Another emerging trend is the adoption of hybrid cloud systems where part of the data resides in the cloud while another part is hosted on-premises.
This approach addresses compliance and security concerns which are emerging in Singapore, Indonesia, Australia and other countries, where governments impose strict information security regulations and data residency requirements.
“We are seeing a lot of investment in this region in such solutions,” Dr Tinati noted. “We have customers who use the cloud for non-sensitive workloads while keeping AI compute in their data centres to keep up with the tighter restrictions on data movement.”
Despite concerns about data scarcity, he does not believe that the world is running out of data. While much knowledge from Western sources may have been ingested into current LLMs, there remain vast amounts of untapped content in other languages such as Chinese and other non-Western languages.
Furthermore, he pointed out that video and visual–related data have been minimally captured thus far. “There’s plenty of data to go.”
The conversation around synthetic data also merits attention. Dr Tinati pointed out that organisations can leverage synthetic data in several ways.
First, when they lack sufficient real-world data to model specific scenarios—often due to consent issues or security constraints preventing certain datasets from being sent to the cloud.
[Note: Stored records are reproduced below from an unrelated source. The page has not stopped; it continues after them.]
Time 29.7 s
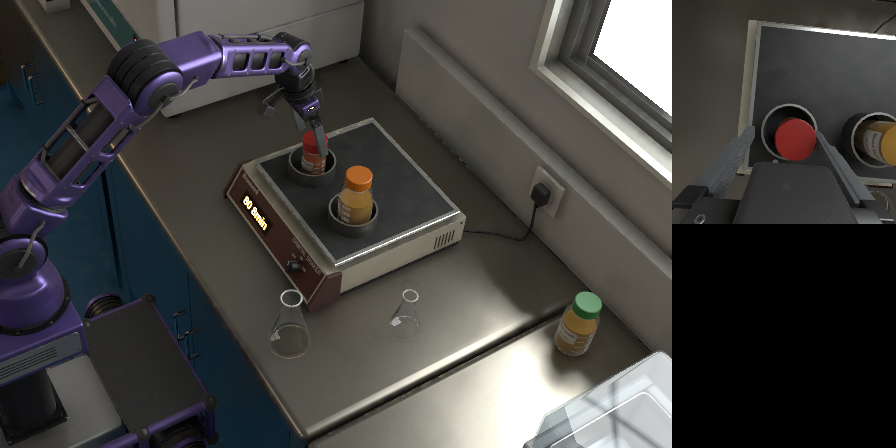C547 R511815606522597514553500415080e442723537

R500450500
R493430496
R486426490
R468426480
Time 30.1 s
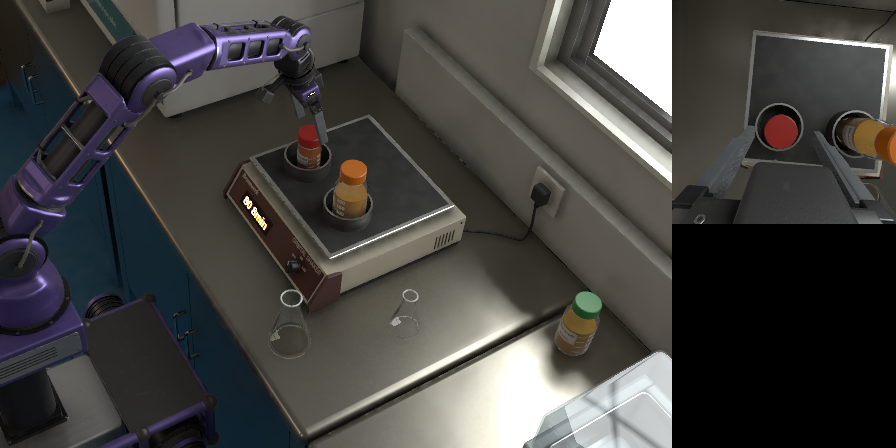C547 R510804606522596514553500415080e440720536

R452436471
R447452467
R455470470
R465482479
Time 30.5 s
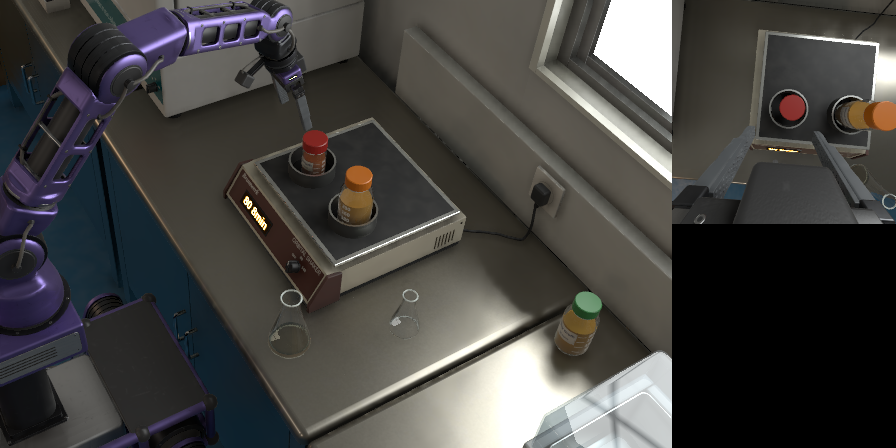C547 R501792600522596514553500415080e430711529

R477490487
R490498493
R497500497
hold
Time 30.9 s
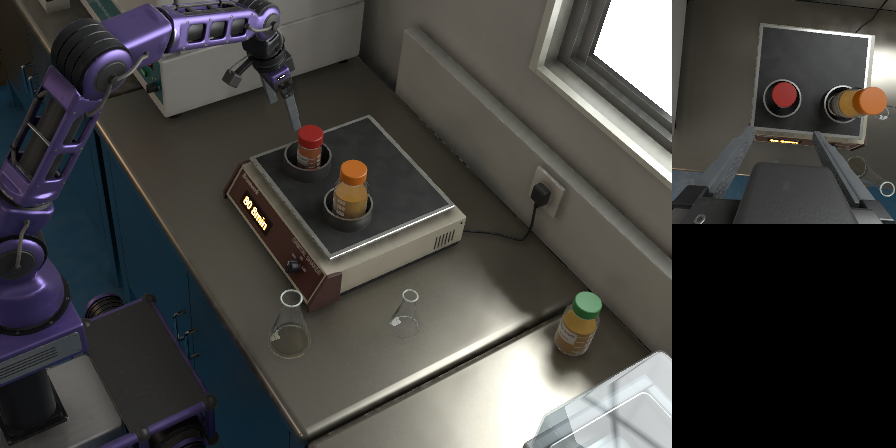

Second, for modelling and simulating real-world scenarios that are difficult to capture naturally such as black swan events.
For instance, predicting traffic flow during an unprecedented event like sudden congestion across all roads in Singapore requires generating synthetic data to forecast potential outcomes.
“We don’t have that data because it’s never happened,” said Dr Tinati. “So, you need to generate synthetic data to look what the outcomes would be.”
Accenture’s Centre for Advanced AI in Singapore is part of its global investment and efforts investment to advance the use of AI. It will offer a range of programmes designed to develop local talent and equip enterprises with the skills and knowledge needed to build AI applications responsibly.
Dr Tinati spoke to Techgoondu on December 3 after an Accenture panel discussion featuring its CEO and chairman Julie Sweet and Minister for Digital Development and Information Josephine Teo, where they spoke about the increasing importance of AI and the role of employers supporting women returning to the workforce.
Sweet was in Singapore in conjunction with the launch of the company’s Women Of Worth initiative, which will offer 10,000 women returning to the workforce free technology courses like GenAI, design thinking and project management. The initiative is in collaboration with the Singapore Business Federation (SBF).